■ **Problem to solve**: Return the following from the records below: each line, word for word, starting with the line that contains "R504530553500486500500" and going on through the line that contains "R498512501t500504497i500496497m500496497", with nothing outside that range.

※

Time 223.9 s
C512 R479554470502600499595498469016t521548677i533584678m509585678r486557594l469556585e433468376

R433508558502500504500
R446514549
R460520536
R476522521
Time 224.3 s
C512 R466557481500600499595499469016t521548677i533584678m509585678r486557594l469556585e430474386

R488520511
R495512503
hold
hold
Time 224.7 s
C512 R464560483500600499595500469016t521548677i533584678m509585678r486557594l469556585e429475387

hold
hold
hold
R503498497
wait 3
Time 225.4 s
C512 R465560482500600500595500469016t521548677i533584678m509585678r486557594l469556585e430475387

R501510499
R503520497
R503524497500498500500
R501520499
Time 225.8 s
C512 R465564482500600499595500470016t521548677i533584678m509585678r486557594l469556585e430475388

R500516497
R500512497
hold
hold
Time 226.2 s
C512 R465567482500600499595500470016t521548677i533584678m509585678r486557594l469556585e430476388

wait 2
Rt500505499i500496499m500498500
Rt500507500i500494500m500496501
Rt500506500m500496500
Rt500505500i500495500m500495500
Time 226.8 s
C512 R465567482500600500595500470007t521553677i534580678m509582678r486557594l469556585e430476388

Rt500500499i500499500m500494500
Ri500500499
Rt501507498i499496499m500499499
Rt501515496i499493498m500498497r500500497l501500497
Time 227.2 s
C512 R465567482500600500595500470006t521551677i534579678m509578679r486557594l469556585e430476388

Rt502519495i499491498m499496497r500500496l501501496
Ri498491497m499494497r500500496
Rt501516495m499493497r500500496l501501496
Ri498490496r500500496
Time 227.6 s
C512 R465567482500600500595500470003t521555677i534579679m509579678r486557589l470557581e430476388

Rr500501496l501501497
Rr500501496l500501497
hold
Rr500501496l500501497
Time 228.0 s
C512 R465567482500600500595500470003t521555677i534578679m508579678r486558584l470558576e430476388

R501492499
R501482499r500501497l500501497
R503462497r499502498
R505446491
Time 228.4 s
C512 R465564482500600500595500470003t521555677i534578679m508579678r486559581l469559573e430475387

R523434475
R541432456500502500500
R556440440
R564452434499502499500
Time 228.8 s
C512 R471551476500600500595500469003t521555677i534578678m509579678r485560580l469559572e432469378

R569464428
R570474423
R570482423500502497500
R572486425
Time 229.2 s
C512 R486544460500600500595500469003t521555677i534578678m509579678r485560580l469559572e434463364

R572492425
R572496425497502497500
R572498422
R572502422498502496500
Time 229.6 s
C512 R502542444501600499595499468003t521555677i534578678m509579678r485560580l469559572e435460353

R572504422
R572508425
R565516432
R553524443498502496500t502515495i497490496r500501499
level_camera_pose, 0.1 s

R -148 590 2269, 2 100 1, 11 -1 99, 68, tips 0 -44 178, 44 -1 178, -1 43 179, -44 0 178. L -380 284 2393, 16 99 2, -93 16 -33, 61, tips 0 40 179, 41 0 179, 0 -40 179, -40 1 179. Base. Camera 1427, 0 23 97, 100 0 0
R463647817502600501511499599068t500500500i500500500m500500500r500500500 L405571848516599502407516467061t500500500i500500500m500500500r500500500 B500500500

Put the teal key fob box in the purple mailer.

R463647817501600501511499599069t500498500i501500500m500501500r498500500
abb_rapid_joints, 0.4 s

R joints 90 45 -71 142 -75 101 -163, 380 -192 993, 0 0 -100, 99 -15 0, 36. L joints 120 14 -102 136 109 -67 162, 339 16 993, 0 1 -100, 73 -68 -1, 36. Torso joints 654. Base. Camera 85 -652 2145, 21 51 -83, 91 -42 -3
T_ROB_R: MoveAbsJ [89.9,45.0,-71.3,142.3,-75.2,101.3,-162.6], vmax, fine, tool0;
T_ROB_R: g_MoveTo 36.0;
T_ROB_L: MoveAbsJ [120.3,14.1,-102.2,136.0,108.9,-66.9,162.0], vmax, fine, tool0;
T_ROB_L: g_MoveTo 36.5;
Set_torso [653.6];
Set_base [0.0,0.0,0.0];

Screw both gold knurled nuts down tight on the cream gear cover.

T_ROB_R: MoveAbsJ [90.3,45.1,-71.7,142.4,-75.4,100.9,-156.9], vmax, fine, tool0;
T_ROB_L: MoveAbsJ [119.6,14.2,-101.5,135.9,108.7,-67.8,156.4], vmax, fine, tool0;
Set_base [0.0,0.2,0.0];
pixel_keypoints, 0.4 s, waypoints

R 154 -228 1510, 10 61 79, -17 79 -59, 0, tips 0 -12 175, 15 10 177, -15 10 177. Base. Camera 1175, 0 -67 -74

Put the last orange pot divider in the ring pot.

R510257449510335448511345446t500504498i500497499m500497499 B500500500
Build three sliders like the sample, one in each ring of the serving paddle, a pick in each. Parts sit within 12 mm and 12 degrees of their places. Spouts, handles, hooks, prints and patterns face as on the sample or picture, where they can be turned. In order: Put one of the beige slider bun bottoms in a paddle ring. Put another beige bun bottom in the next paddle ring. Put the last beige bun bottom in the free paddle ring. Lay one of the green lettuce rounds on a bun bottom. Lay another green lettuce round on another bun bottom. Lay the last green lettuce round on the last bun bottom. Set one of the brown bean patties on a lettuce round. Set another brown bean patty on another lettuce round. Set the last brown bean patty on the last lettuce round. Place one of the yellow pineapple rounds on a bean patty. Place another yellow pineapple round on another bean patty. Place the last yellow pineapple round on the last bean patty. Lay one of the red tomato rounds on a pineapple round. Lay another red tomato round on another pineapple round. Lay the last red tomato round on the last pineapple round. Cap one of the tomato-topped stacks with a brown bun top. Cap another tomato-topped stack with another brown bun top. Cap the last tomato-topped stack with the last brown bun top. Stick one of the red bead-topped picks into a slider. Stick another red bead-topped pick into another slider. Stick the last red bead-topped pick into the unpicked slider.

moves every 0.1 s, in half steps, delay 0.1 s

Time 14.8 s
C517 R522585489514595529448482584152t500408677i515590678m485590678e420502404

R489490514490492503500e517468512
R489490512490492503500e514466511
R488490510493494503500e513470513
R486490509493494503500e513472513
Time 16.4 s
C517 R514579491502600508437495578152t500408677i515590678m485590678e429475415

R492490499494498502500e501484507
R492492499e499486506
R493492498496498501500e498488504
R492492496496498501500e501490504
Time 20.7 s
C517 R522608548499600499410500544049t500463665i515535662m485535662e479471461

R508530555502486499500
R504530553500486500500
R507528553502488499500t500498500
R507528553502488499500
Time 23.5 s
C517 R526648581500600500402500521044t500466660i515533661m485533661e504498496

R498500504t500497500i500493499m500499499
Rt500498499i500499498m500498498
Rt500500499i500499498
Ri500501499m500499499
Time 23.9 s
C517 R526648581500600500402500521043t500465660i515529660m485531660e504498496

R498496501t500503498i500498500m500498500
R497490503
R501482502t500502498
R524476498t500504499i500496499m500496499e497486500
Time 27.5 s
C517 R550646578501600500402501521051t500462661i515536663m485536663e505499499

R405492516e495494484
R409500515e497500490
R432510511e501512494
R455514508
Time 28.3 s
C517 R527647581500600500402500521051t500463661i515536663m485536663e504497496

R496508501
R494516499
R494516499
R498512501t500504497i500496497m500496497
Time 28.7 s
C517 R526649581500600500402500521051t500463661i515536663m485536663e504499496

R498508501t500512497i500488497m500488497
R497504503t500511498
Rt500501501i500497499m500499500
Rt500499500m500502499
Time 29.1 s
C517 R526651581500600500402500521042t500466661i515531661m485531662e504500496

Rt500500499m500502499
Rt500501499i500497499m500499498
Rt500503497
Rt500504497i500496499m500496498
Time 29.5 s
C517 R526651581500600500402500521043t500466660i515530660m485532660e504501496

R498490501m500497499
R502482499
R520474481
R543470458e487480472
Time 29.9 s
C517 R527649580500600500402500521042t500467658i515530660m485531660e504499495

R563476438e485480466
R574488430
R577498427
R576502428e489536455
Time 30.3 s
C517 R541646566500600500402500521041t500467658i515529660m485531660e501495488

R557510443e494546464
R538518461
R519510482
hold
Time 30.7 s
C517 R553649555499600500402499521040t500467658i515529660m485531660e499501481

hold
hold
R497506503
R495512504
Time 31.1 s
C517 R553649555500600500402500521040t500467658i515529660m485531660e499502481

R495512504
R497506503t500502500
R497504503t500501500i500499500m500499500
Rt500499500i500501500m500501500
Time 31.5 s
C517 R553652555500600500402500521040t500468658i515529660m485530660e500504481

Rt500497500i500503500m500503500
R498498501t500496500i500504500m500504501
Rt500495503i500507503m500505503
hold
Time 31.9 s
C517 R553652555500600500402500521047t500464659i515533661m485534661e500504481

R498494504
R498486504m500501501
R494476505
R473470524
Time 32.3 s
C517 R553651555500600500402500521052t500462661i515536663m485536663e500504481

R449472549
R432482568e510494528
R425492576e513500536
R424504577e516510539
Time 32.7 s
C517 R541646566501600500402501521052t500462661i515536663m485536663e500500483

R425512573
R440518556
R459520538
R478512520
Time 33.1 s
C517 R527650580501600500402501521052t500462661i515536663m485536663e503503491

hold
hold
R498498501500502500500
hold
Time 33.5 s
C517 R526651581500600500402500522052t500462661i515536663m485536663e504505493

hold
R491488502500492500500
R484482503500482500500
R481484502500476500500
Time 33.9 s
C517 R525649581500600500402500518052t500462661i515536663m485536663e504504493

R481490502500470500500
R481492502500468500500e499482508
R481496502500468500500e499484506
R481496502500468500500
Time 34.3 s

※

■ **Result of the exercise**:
R504530553500486500500
R507528553502488499500t500498500
R507528553502488499500
Time 23.5 s
C517 R526648581500600500402500521044t500466660i515533661m485533661e504498496

R498500504t500497500i500493499m500499499
Rt500498499i500499498m500498498
Rt500500499i500499498
Ri500501499m500499499
Time 23.9 s
C517 R526648581500600500402500521043t500465660i515529660m485531660e504498496

R498496501t500503498i500498500m500498500
R497490503
R501482502t500502498
R524476498t500504499i500496499m500496499e497486500
Time 27.5 s
C517 R550646578501600500402501521051t500462661i515536663m485536663e505499499

R405492516e495494484
R409500515e497500490
R432510511e501512494
R455514508
Time 28.3 s
C517 R527647581500600500402500521051t500463661i515536663m485536663e504497496

R496508501
R494516499
R494516499
R498512501t500504497i500496497m500496497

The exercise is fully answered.